Innate immunity in higher vertebrates is mediated through the coordinated action of phagocytic cells and their soluble products. The regulation of innate immunity is complex, but its persistence or termination results, at least in part, from the prolonged survival, on the one hand, or the apoptosis, on the other, of its cellular effectors (53, 54). Quiescent neutrophils are constitutively apoptotic cells. During an inflammatory response, however, the survival of the neutrophil can be prolonged by a variety of mediators of microbial or host origin or accelerated by the phagocytosis of whole organisms (30, 55, 56). Prolonged neutrophil survival during inflammation results from active inhibition of apoptosis, a process that requires new gene expression and the synthesis of survival factors, including IL-1β (20) and poorly characterized intracellular inhibitors of apoptosis. Our findings suggest that PBEF is a common effector of the inhibition of neutrophil apoptosis that follows exposure to divergent inflammatory stimuli. PBEF expression is induced at a much later time point than expression of IL-1 (Figures 1, B and C), and prevention of its translation using an antisense oligonucleotide completely blocks the antiapoptotic activity of a bacterial product, LPS, and a variety of host-derived inflammatory cytokines, including IL-1β, GM-CSF, IL-8, and TNF-α (Figure 2A).

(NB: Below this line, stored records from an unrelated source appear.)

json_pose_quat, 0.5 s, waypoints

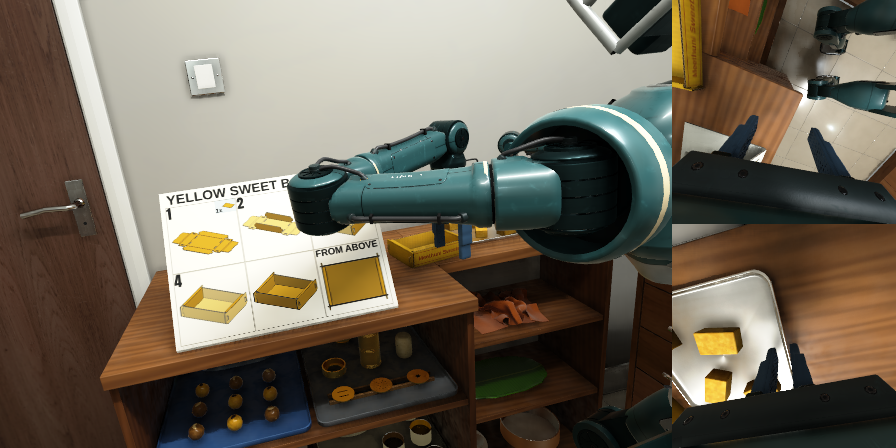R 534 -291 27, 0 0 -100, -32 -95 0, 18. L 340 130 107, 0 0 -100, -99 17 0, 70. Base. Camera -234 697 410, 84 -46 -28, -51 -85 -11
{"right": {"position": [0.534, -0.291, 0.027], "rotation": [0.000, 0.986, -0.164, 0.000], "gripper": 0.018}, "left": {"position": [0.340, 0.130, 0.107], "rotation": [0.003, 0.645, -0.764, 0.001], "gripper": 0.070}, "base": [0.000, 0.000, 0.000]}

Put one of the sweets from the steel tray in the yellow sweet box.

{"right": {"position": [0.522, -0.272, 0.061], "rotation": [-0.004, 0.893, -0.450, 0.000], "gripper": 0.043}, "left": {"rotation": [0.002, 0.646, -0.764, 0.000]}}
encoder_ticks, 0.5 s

A central role for PBEF in the expression of inflammation is suggested by its high degree of conservation during evolution. We show here that PBEF is upregulated in cells of the innate immune system, including neutrophils and macrophages, by a variety of proinflammatory stimuli of both host and microbial origin and that this cytokine plays a requisite role in inhibiting the apoptosis of neutrophils exposed to these inflammatory stimuli, as well as in neutrophils harvested from the circulation of critically ill patients with systemic inflammation or sepsis. Multiple lines of investigation implicate activated neutrophils in the pathogenesis of acute organ injury in sepsis (9) and in a variety of chronic disorders including inflammatory bowel disease, arthritis, and Alzheimer disease (13, 57). Yet strategies that block neutrophil activation have proven to be of limited efficacy, in part because they inhibit neutrophil-mediated defenses against an acute infectious challenge (14). In contrast, targeting the biologic processes that mediate the resolution of inflammation represents a rational and attractive therapeutic strategy based on hastening the resolution of inflammation rather than inhibiting its initial expression. Moreover, the disappointing results of interventions that target early mediators of the septic response, such as TNF and IL-1 (58), have led to an interest in identifying mediators of the later stages of the systemic inflammatory response (47, 59), and based on the time course of its appearance, PBEF appears to be one of these.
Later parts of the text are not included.